Через толпу к Толику шел Корнилов. С миской и кружкой в руках.
– Проснулся? Поешь. Выглядишь отдохнувшим, но сил тебе придется набираться.
– Какого черта, Юра? Что мы делаем во Власихе?
– Раз-раз, раз-раз. – Бронкс вытащил микрофон из стойки и жестами что-то показывал Борису, склонившемуся над пультом звукорежиссера. – Раз-раз…
– Кушай и слушай. – Корнилов передал миску Томскому. – Задержимся тут не больше, чем на три часа. – Уж очень ребята просили. Бронкс будет читать свой рэп, Разина тоже порывается что-то спеть. Думаю, это пойдет на пользу людям, пережившим столько потрясений. Моральный дух и все такое…
– Да я, собственно, не против. Пусть поют. Откуда оборудование?
– Борис-Геймер притащил из своей берлоги.
Вспыхнули лампочки, подвешенные на проволоке, которую натянули над сценой. При ярком свете стало видно, что столовую тщательно убрали. Однако общий вид этого концертного зала оставлял желать лучшего. Наверняка Бронкс в былые времена выступал совсем в других помещениях.
Однако сейчас он этого не замечал. Лицо Марата светилось от одухотворения. Толстяк, взяв в руки микрофон, стал выглядеть лет на десять моложе.
– Друзья! Прошу внимания! Мы начинаем наш концерт. После Катаклизма мы не раз выступали в Жуковке, но… Все это было ерундой. Итак… Да что там говорить. Лучше почитаю… Правильно?
Бронкс покраснел и осекся. И тут зрители зааплодировали. Сначала всего несколько человек. Потом – все больше. Вскоре стены столовой сотрясала овация. Борис включил фонограмму. Марат поднес микрофон к губам.
Как изменится это, я уже не знаю.
Закрыв глаза, тебя я крепко обнимаю.
А мы над пропастью стоим, не замечаем.
Как потеряли мы с тобой ключи от рая.
Как изменится это, я уже не знаю.
Тебя мне не заменит ни одна другая.
А мы над пропастью стоим, не понимая.
Как потеряли мы с тобой ключи от рая.

Ни Томский, ни Корнилов не любили рэп. Да и к Бронксу отношение у них было не самое теплое. Но теперь Марат преобразился. Он оказался настоящим профессионалом и умел заводить публику.

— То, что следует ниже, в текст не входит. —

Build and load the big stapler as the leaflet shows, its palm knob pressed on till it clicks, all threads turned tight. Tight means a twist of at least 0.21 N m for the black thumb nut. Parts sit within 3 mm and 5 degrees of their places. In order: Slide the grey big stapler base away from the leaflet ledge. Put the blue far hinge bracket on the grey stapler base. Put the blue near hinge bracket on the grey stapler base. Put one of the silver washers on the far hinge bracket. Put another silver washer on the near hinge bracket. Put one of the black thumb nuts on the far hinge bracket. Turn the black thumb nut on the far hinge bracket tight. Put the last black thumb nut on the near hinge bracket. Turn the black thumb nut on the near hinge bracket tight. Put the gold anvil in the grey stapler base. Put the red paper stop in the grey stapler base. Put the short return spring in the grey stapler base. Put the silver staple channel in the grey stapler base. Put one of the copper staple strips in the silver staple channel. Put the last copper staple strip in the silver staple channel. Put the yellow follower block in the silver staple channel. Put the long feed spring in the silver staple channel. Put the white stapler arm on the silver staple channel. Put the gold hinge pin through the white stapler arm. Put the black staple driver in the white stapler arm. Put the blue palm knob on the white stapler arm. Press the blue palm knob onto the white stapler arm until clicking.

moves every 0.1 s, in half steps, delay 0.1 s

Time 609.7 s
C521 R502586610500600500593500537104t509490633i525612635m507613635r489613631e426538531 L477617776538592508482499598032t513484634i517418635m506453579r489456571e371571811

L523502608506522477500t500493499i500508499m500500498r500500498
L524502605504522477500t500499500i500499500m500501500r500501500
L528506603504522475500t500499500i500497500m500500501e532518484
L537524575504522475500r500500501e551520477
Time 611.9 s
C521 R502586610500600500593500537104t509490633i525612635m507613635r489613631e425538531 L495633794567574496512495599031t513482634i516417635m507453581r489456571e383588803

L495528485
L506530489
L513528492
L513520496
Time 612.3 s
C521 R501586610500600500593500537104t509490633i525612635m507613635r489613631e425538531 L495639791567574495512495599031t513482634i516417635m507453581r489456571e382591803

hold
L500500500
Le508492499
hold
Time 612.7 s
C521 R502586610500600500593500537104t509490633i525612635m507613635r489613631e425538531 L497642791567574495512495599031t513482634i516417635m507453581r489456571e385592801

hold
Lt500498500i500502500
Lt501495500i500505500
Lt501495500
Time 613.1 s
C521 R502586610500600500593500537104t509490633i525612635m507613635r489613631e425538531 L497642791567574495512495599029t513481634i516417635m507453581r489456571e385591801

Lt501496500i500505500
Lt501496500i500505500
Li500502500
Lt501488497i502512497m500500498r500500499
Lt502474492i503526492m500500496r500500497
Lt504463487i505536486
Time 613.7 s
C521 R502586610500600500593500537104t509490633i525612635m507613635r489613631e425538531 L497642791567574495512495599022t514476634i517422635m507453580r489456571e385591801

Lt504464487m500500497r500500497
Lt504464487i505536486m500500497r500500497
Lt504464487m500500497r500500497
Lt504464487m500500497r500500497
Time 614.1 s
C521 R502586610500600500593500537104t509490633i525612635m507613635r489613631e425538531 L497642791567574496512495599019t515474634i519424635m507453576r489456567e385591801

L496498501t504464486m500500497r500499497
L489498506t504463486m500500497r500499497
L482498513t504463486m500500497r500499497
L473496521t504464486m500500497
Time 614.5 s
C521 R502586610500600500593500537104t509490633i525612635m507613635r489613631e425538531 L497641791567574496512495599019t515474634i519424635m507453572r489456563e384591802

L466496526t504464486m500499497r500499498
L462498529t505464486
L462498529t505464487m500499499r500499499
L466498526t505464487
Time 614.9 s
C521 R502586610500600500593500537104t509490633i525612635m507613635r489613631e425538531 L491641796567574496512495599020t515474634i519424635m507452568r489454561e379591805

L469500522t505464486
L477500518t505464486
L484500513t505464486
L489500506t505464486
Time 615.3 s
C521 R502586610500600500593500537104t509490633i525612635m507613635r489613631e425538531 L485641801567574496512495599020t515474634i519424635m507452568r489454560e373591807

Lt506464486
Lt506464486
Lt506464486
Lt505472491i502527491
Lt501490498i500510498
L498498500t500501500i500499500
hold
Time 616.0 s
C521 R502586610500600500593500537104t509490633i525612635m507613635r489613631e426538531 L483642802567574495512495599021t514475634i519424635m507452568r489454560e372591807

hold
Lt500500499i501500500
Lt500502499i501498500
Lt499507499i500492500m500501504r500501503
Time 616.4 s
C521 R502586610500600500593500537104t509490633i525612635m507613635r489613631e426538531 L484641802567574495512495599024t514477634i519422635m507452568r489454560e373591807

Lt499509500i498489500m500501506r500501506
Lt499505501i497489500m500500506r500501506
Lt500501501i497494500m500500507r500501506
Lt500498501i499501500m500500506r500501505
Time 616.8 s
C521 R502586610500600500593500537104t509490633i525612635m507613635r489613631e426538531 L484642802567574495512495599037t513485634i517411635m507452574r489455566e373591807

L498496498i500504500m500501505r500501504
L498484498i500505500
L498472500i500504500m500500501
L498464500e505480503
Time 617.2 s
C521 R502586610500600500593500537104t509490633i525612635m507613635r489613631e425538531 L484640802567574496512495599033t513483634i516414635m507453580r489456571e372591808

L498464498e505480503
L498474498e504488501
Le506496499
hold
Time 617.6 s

После «Ключей от рая» было еще пять композиций. Видно было, что Марат устал, но зрители не позволяли ему уйти со сцены. Отпустили только после того, как он выступил «на бис». Затем на сцену вышла Алина Разина. Зрители притихли. Бронкс и Борис спустились с помоста, заняв места среди зрителей. Примадонне не требовалась фонограмма, да и микрофоном она, похоже, пользоваться не собиралась.
Ледяной горою айсберг из тумана вырастает.
И несет его теченье по бескрайним по морям.
Хорошо тому, кто знает, как опасен в океане,
Как опасен в океане, айсберг встречным кораблям…

Томский с замиранием сердца слушал голос примадонны, наполнивший каждый уголок столовой. Красивый тембр и душевное исполнение заставляли забывать о бедах, свалившихся на собравшихся в зале людей. Айсберг Разиной уплывал, раздвинув стены грязной столовой, и выплыл за ее пределы, рассекая острыми, белоснежными гранями волны океана человеческой жизни. Прошлое, настоящее и будущее сошлись в одной точке. Зыбкие, эфемерные воспоминания делались осязаемыми. У каждого здесь был свой айсберг: его видимая всем вершина и скрытое от посторонних глаз основание.